Contrapaso - Tome 2: Pour adultes avec réserves
Aqui há alguns anos, não muitos, na Comic Con, esteve presente Teresa Valero, muito simpática, mas creio que sem qualquer livro publicado em português, ao contrário do que se passava com o seu companheiro Juan Díaz Canalès (Blacksad, Corto Maltese, Como viaja a Água – e brevemente Weekly, mas isso é outra conversa). Havia pessoas portadoras de edições em castelhano, sendo que já na altura tinha sido publicada em França a primeira parte de Contrapaso. Não sei se este título é meramente relacionado com a dança, como referência à movimentação oposta dos personagens centrais ou se, numa versão Divina Comédia, é uma referência à punição divina para os pecados. Qualquer das duas versões seria adequada!
Publicado em 2021 pela Dupuis, o primeiro tomo de Contrapaso acompanha um inquérito perigoso durante a ditadura de Franco, e um forte combate entre o entendimento sobre a liberdade de expressão e o papel do jornalismo, entre León Lenoir, jovem repórter e Émilio Sanz, veterano jornalista.

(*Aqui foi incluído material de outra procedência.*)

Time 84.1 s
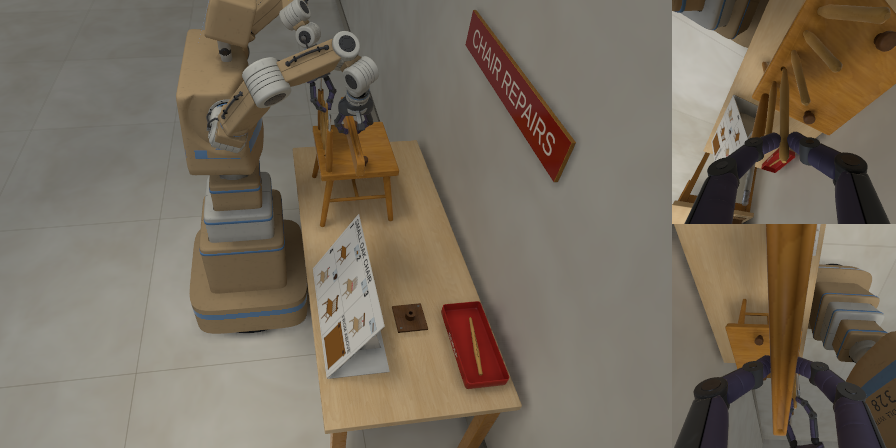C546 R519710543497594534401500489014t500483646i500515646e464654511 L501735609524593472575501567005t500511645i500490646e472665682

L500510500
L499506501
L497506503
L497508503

Um excelente, mas duro álbum, retrato de uma época, ilustração dos abusos de uma classe dirigente, chamada de atenção para as consequências de restrições à liberdade de imprensa. Os desenhos, num estilo realista, são excelentes, a reconstrução da época é cuidada, e a narrativa é muito bem construída, os diálogos inteligentes. Uma história para adultos, e mesmo assim durinha.
Para adultos, com reservas, é o título do tomo 2, acabado de publicar, quase 4 anos depois do primeiro, novamente editado pela Dupuis e com cerca de 175 páginas, um pouco mais que o primeiro.
Gostei bastante da leitura, prendeu-me a atenção. Os desenhos são excelentes, perspetivas cinematográficas para um novo “inquérito” relacionado com o cinema. A narrativa continua escorreita, os diálogos acutilantes, a caracterização das personagens Sanz, experiente, amargo, desiludido, muito inteligente e León, fogoso, explosivo, perturbador e idealista, é muito boa. Ambos corajosos à sua maneira, curiosamente.
O tema base continua a ser a censura, no período da ditadura franquista, desta vez no cinema. Um morto numa sala de cinema, que se vem a descobrir tratar-se da 17ª morte com os elementos caracterizadores da atividade de um assassino em série investigado há anos por Emílio Sanz, é o ponto de partida para perigos, investigação escondida, sensibilidades políticas, repressão e crítica social.
Anunciado como uma trilogia, Contrapaso conta agora com dois tomos de peso e de qualidade, retrato cuidado de uma época, cardápio de opções e consequências de lidar com uma teia podre de cumplicidades de suporte a um regime ditatorial. Uma boa leitura, uma excelente obra, de consumo recomendado, mas com a nota de que “vem sem açúcar”.